UNA TARDE EN EL AEROPUERTO

por

Roger Vilain

-Roger Vilain-
X: @rvilain1

    Viajar supone un alumbramiento. Mientras más sensible tengas la epidermis mayor será el marcaje a fuego en tu retina. Lo que soy yo, cada instancia geográfica que me reclama y cada partida que emprendo obran su milagro. Regreso siendo el mismo, pero también me vuelvo otro, de modo que entre kilómetros y kilómetros mudo la piel, cosas nuevas aparecen, luces distintas bañan el escenario.

    Con las ideas puestas en lo anterior agarré el equipaje y cogí un taxi para el aeropuerto. Ya en Barajas el asunto pintaba largo -escala de varias horas-. Entonces me puse cómodo y practiqué a placer uno de mis deportes favoritos: observar a quemarropa.

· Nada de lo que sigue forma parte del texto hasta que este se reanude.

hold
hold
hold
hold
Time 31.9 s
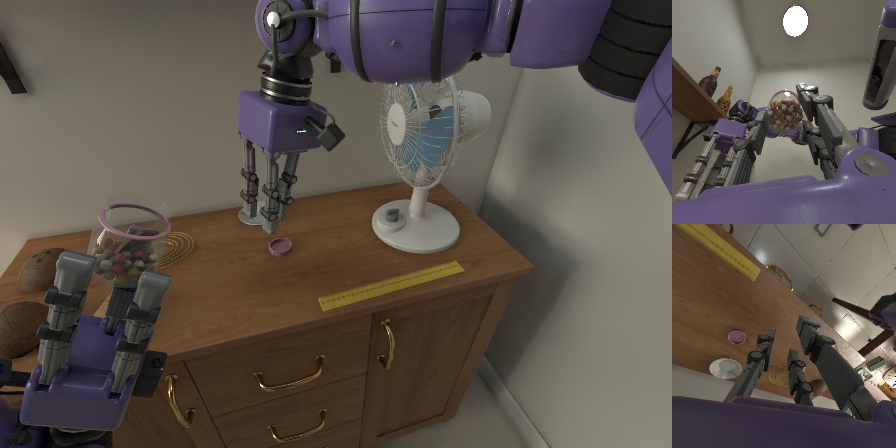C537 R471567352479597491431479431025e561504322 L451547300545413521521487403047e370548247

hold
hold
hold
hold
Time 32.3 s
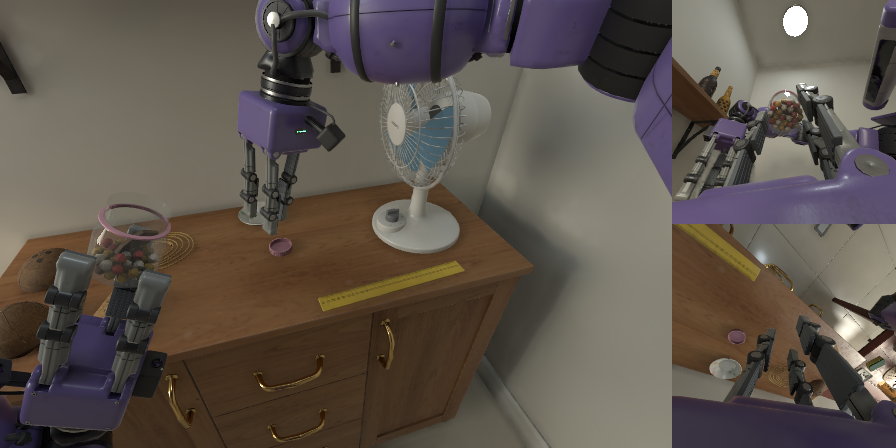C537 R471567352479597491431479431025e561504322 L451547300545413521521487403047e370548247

    Desde el rincón que se ofrece inmejorable un café y la última novela de Pérez Reverte son los amigos más fieles. Y justo ahí alzo las orejas, pongo a tiro la mira telescópica y de inmediato me gotea el colmillo. Busco en el entramado de viajantes, de rostros y gestos y conductas al bicho humano que todos llevamos dentro.

    Debo decir que mi hija partió hace poco, de esta España fabulosa e invernal regresó a Francia, a la vida universitaria que eligió para sí y que asume con la frescura de los veinte años. Confieso que me acompaña una melancolía que baja el tono, es decir, estoy lleno de ausencia por todos los costados. Para qué decir no, si sí. Quizás por eso observo lo que observo, con el café enfrente y la novela sin abrir sobre la mesa. Y lo que observo es mudo teatro de sombras, la puesta en escena de adioses, tristezas contenidas o sin frenos y mil promesas de próximos encuentros.

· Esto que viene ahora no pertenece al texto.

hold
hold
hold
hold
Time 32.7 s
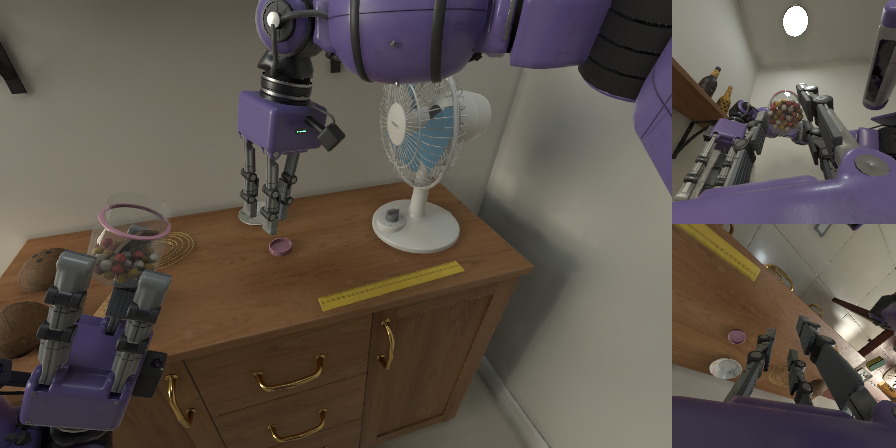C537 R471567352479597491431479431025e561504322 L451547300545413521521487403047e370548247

    Es que un aeropuerto es masa gelatinosa donde van a parar todos los sentimientos del mundo. Es verdad que si cambias de foco corre la película contraria, una que te muestra los arribos, las caras de los reencuentros, el perfil más cercano a la felicidad. Pero decía arriba que ando bajo de tono y qué le vamos a hacer, la tecla que toco ahora es la de las distancias.

    El bicho humano que todos llevamos dentro, más allá del cada quien y sobre tu puntito de mira, sobre tu cosmovisión, sobre tu condición de hijo de puta o todo lo contrario, digo, ese fondo viscoso que sin embargo nos une, saca la cabeza aquí y si enfocas como debe ser lo ves danzar feliz por las estancias, sin ropajes ni disfraces.

    Mientras un anciano abraza a quien imagino su nieta y mientras aquella mujer besa entre sollozos a un hombre de chaqueta gris, puedo mirarme en tales despedidas. Algo llevan de mí y algo de cada uno poseo en esos instantes. Como en las buenas películas, ellos también son yo, y pienso de seguidas en los griegos y me llega así, de golpe, la palabra catarsis. Entonces ahí me tienes, siendo humano hasta la médula en el caldo espeso que va siendo este aeropuerto.

    Si viajar es un alumbramiento yo nada más digo gracias. Entre manos que se estrechan y abrazos a la espera del volverse a ver cabe el universo de cabeza. Entonces nada, pruebo al fin mi café, abro el libro de Pérez Reverte, hasta que una voz metálica anuncia la salida de mi vuelo.